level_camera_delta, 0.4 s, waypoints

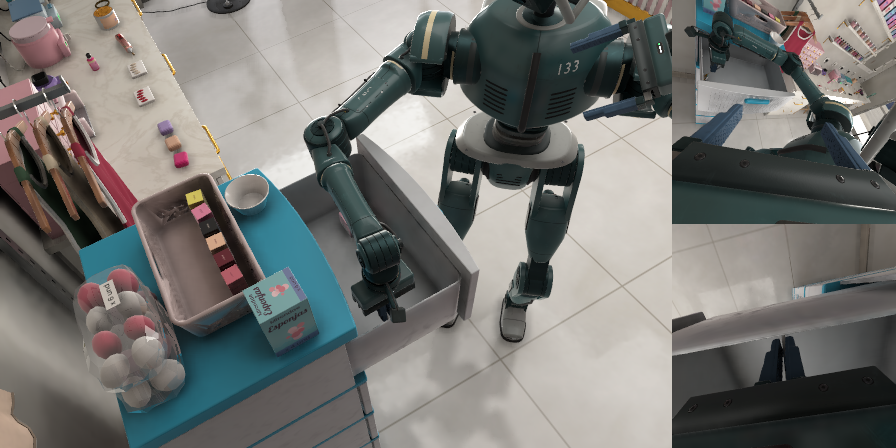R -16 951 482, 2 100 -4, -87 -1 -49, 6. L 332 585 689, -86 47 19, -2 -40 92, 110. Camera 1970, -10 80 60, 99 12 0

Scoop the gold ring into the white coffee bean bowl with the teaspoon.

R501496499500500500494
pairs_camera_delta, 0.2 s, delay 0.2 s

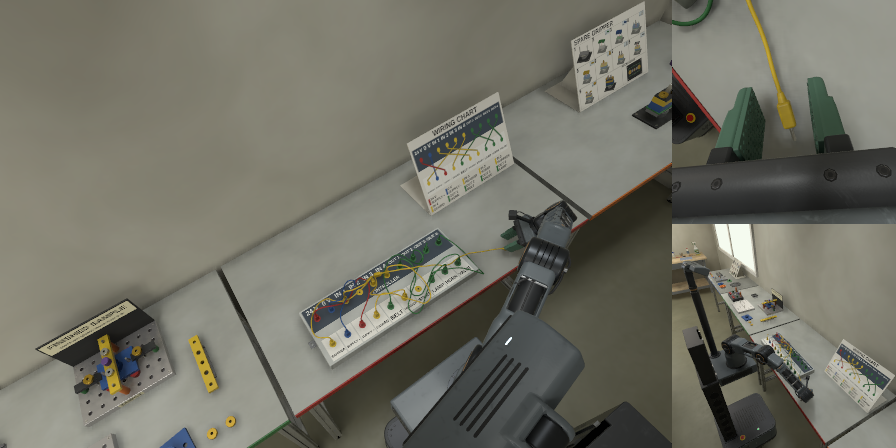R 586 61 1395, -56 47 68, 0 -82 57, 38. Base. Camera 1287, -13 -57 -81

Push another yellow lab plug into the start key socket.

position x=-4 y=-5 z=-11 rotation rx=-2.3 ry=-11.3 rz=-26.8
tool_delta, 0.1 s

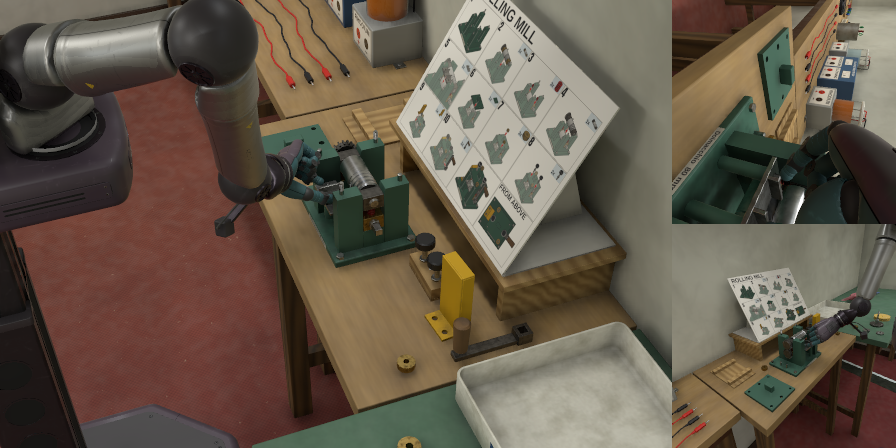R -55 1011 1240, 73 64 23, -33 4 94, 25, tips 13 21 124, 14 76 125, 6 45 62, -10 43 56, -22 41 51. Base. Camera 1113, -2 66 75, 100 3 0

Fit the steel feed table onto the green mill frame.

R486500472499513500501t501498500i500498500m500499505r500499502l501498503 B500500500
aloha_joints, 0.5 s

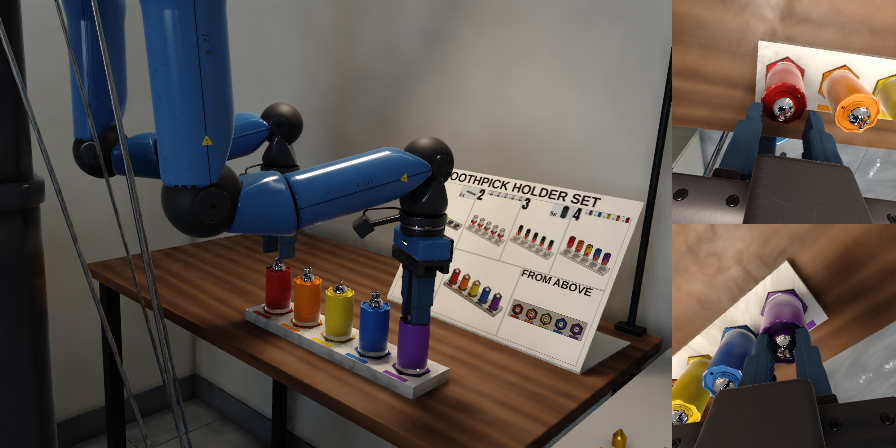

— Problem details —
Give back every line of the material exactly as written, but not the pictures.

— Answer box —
level_camera_delta, 0.4 s, waypoints

R -16 951 482, 2 100 -4, -87 -1 -49, 6. L 332 585 689, -86 47 19, -2 -40 92, 110. Camera 1970, -10 80 60, 99 12 0

Scoop the gold ring into the white coffee bean bowl with the teaspoon.

R501496499500500500494
pairs_camera_delta, 0.2 s, delay 0.2 s

R 586 61 1395, -56 47 68, 0 -82 57, 38. Base. Camera 1287, -13 -57 -81

Push another yellow lab plug into the start key socket.

position x=-4 y=-5 z=-11 rotation rx=-2.3 ry=-11.3 rz=-26.8
tool_delta, 0.1 s

R -55 1011 1240, 73 64 23, -33 4 94, 25, tips 13 21 124, 14 76 125, 6 45 62, -10 43 56, -22 41 51. Base. Camera 1113, -2 66 75, 100 3 0

Fit the steel feed table onto the green mill frame.

R486500472499513500501t501498500i500498500m500499505r500499502l501498503 B500500500
aloha_joints, 0.5 s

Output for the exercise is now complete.